Machine Learning and Pattern Recognition

ECE4950
Machine Learning and Pattern Recognition

Instructor: Jayadev Acharya, 304 Rhodes Hall
Office hours: MoTh 1500-1600 hours, Location: 310 Rhodes Hall

Teaching Assistant: Nirmal Vijay Shende
Office hours: TBA

Lectures: MWF 1115-1205 hours, Snee Hall Geological Sci 1150
Discussion: Tu 905-955 hours, Phillips Hall 407
The class has reached its enrollment capacity. Please enter your name in the waitlist if interested.

Overview

The course is devoted to the understanding how machine learning works. We will gain hands on experience (yes, there is coding) as well as an understanding of the theoretical underpinnings of the methods. [flyer]

Prerequisites: Linear Algebra (Math2940 or equivalent), Basic Probability and Statistics (ECE3100, STSCI3080, ECE3250 or equivalent). The discussion sessions will be devoted to reinforce various concepts that we will not cover but use in the lectures.

Grading

Assignments: 50%
6-7 assignments. Due 2 weeks after upload.

Miniproject: 25%
Kaggle competition.

Examination: 25%

The final grades will be computed in two ways. One based on the percentages above, and another which we will decide at the end of the course. The final grade is higher of the two. Attendance is mandatory.

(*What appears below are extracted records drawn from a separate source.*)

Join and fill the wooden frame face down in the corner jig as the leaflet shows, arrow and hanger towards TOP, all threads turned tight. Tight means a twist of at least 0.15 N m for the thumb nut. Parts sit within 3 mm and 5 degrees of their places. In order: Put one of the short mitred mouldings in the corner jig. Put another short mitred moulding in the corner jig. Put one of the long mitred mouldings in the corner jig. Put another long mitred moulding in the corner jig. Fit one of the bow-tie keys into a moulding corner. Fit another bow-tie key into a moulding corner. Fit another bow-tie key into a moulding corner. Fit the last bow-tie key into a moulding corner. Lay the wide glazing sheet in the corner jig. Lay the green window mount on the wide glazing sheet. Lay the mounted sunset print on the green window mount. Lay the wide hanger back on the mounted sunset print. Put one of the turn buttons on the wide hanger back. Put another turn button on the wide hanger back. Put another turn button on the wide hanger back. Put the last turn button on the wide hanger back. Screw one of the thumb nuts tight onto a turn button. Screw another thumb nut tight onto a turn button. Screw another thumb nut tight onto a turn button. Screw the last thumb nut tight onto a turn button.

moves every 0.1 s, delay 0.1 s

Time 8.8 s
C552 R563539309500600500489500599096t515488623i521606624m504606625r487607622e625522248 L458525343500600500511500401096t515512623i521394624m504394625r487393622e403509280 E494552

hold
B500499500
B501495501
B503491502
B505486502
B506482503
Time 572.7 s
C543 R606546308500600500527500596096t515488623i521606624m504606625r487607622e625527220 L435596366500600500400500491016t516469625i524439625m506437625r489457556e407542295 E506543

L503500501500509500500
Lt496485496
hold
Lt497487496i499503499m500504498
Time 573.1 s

We will use Piazza for announcements, discussions, and for posting materials. We will use CMS for uploading assignments.

Materials

We will take materials from various sources. Some books are:
  • Pattern Recognition and Machine Learning, Christopher Bishop
  • A Course in Machine Learning, Hal Daume III (available here)
  • Machine Learning: a Probabilistic Perspective, Kevin Murphy (available online at Cornell Library)
  • The Elements of Statistical Learning: Trevor Hastie, Robert Tibshirani, Jerome Friedman (available here)
  • Machine Learning, Tom Mitchell
  • Introduction to Machine Learning, Nils Nilsson (available here)

Tentative Schedule

(some ordering subject to change)
WeekTopic References
1 Introduction, Decision trees
2 Naive Bayes
3 Regression, regularization
4,5,6 Perceptron, Logistic regression, SVM
7 Nearest neighbor methods
8 Bagging, boosting, random Forests
9 HMM, Viterbi algorithm
10 Bayesian networks, graphical models
11 Dimensionality reduction
12 k-means, EM algorithm
13 Neural networks, deep learning

Coding

We will use python as the programming language. Familiarity with python will be helpful, but not necessary. Please install Python, and play around. How to install: We will use scipy and sci-kit-learn, which come with an anaconda update, but need manual installation for the second option (use pip).
Please install Jupyter. It is an interactive (and awesome) way to do ML using Python. It might be easier to install with Anaconda, but if you can installed Python the hard way, you should be able to install it too.